POLITICS

Watch Michael Moore Try To Meet With Donald Trump In Trump Tower

“I’m gonna see if I can go up there and talk to him and perhaps convince him not to take office on Jan. 20."
Michael Moore, a progressive filmmaker, streamed his quest for a meeting with Donald Trump on Facebook Live. 
Michael Moore, a progressive filmmaker, streamed his quest for a meeting with Donald Trump on Facebook Live. 

Progressive filmmaker Michael Moore walked into Trump Tower on Saturday to try to meet with President-elect Donald Trump. 

Moore claims he wanted to present Trump with a simple request: Withdraw from the presidency.

It was a political stunt by one of the entertainment industry’s most successful provocateurs. And if a platform for his anti-Trump message is what Moore was seeking, he appears to have achieved his goal.

Moore, who was wearing a safety pin in solidarity with the ethnic and religious groups Trump has disparaged, streamed the whole 90-minute-plus affair on Facebook Live using his iPhone. As of Saturday afternoon, it had more than 1.5 million views.

It took Moore some time to find the best person to talk to about meeting Trump. Along the way, ascending and descending the numerous golden escalators in the building’s atrium, he had many friendly conversations with fans, Trump supporters and journalists who spotted Moore and decided to tag along.

Finally speaking to the right Trump Tower employee, Moore approached the task of setting up a meeting with Trump with the same wry nonchalance that made him famous as the narrator of his many hit documentary films, including “Fahrenheit 9/11” and “Bowling for Columbine.”

“Secret Service sent me down here. I want to go talk to Donald Trump,” Moore told a clerk at the building’s front desk, about 35 minutes into the live stream.

“Do you have an appointment?” the employee replied.

“No. Can I make an appointment right now?” Moore responded.

“Yeah, let me see what I can do,” the man answered before getting on the phone to call Trump’s office.

“I wanna look my best,” Moore quips while the employee is calling.

“Nobody’s picking up. He’s not in the office,” the employee says.

After a skeptical back-and-forth in which the employee informed Moore that Trump campaign manager Kellyanne Conway was not there either, the filmmaker accepted that the meeting would not take place immediately.
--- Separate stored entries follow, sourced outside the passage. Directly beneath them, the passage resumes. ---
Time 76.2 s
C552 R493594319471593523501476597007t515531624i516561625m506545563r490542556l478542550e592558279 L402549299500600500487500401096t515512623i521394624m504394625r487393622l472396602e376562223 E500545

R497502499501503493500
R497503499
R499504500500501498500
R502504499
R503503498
Instead, Moore decided to leave Trump a note with the desk attendant.

“I’m gonna see if I can go up there and talk to him and perhaps convince him not to take office on Jan. 20,” Moore told viewers as he jotted down his message.

“Mr. Trump ― I’m here! I want to talk to you. Michael Moore,” the note read.

Michael Moore speaks to an attendant outside the lobby elevator bank in Trump Tower. He tried to arrange a meeting with the p
Michael Moore speaks to an attendant outside the lobby elevator bank in Trump Tower. He tried to arrange a meeting with the president-elect.

Before that climactic, vintage Moore encounter, the filmmaker shared some of his colorful observations about the election.

He told a reporter he is resolutely in favor of abolishing the electoral college, a cause many progressives have rallied behind in the light of Hillary Clinton’s popular vote victory. This election is the second time in 16 years that Democrats have won the popular vote but lost the presidency.

“He’s only president because of a stupid idea from the 1700s that was meant to appease people in the rural South, in these slave states,” Moore said.

“The irony that some 240 years later this man is elected and is in ― gonna take office not because he won the vote, not because the American people wanted him, but because there is this slave-owning idea from the 1700s,” he adds. “And that a man who is a racist, a misogynist, that he gets to go in the White House because of this idea from the slave era ― unbelievable.”

Moore even spoke to a Trump supporter wearing a camouflage “Make America Great Again” hat, who said he had voted for Barack Obama in 2008 and was a fan of Moore’s films.

“That guy is a fan of my movies and he voted for Trump. It needs to be examined, how he pulled this off ― and we shouldn’t run away from it,” Moore said after the man walked away.

“I would do a lot of listening in the next few weeks ― in the midst of our activism, in the midst of us opposing everything that Trump’s doing, stopping him in any way we can, stopping the electoral college from committing what I think is a crime by putting him into office,” he went on. “But at the same time, we need to listen to our fellow Americans. Know the other side. Watch ‘Patton.’ He knew that.”

Moore, who hails from Flint, Michigan, predicted in July that Trump would win the election ― claiming his victory would be “our Rust Belt Brexit.”

“Calling it gives me no pleasure. I wanted to be wrong. I worked very hard to be wrong, trying to get people out to vote,” Moore said in Saturday’s livestream.

In the wake of the election, Moore has emerged as something of a liberal folk hero, calling for a progressive takeover of the Democratic National Committee, joining mass protests in New York and predicting on MSNBC that Trump would resign or be impeached before his first term is up.

In October, he released his latest documentary, “Moore in Trumpland,” which features Moore making the case for Hillary Clinton to a politically diverse group of voters in a conservative Ohio town.